Tuesday, October 16, 2007

Natural Areas conference

When I started my PhD studies in November 2005, I set myself a goal of attending atleast two international conferences every year. So far I have been living my dream, and sometimes exceeded my expectations. I have just returned from attending my last conference for 2007.

I was an international guest at the Natural Areas Conference. The NAC is an an annual conference of the Natural Areas Association, and every year they give scholarships to international guests to participate in the conference. This year's conference was held in Cleveland, Ohio from 9- 12th Oct. The NAC is quite unique from other conferences have attended because it is primarily made up of conservation practitioners, as opposed to academics.
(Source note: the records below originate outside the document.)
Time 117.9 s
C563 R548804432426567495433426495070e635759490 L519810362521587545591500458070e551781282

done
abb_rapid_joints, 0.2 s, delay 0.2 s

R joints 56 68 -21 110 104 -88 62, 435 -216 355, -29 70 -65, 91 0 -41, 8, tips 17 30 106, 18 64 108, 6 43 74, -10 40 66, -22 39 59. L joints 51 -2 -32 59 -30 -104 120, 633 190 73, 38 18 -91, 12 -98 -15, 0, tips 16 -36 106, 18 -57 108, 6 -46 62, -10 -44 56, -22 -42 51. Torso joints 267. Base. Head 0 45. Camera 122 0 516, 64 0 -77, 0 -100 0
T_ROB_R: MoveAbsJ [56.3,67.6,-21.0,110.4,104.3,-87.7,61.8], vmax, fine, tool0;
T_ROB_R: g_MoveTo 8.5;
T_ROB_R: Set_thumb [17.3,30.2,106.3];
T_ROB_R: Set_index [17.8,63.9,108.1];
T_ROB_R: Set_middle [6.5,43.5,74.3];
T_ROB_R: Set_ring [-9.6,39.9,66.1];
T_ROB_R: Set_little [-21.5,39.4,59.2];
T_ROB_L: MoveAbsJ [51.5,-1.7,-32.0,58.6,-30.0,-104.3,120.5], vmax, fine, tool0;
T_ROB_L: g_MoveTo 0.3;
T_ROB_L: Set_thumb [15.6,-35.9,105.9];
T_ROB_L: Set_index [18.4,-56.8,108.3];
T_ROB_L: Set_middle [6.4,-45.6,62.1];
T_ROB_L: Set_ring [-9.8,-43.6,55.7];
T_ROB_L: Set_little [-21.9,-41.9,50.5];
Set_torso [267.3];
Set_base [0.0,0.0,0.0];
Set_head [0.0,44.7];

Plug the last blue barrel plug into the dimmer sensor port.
Although there were a few of us who gave purely academic talks, most of the focus was on pressing conservation issues like invasive species, deer and land management etc.

Prior to the conference I went on a field trip to Hockings Hills, in Ohio. It was a really exciting trip where I got to meet many people and made lots of friends. The Hokings hills is a real gem, very scenic with lush green forests. Ofcourse it doesn't come close to Africa, but for American standards it is great. What impressed me most were the sculpted sandstone cliffs and outcroppings, which were a result of past geologic events. Most of the sandstones were in regular shapes as if they were cut by a mschine.

During the conference I also took a field trip to Kelley's Island, but this was rather disappointing because I was expecting a very pristine, uninhabitated island. But Kelley is technically a small Isand town. Anyhow, the main attraction of Kelley's Isand is the abandon of fossils on the limestone beaches as a result of past glacial action. And the glacial grooves that were formed during the pleistocene era, when glacia brushed through the ancient sea bed rock and created the massive grooves on the bed rock which look like erosion gully. Apparently most of the Midwest USA and most of Canada was covered by glacia to a height of almost 2 miles...

...but that was 350 million years ago.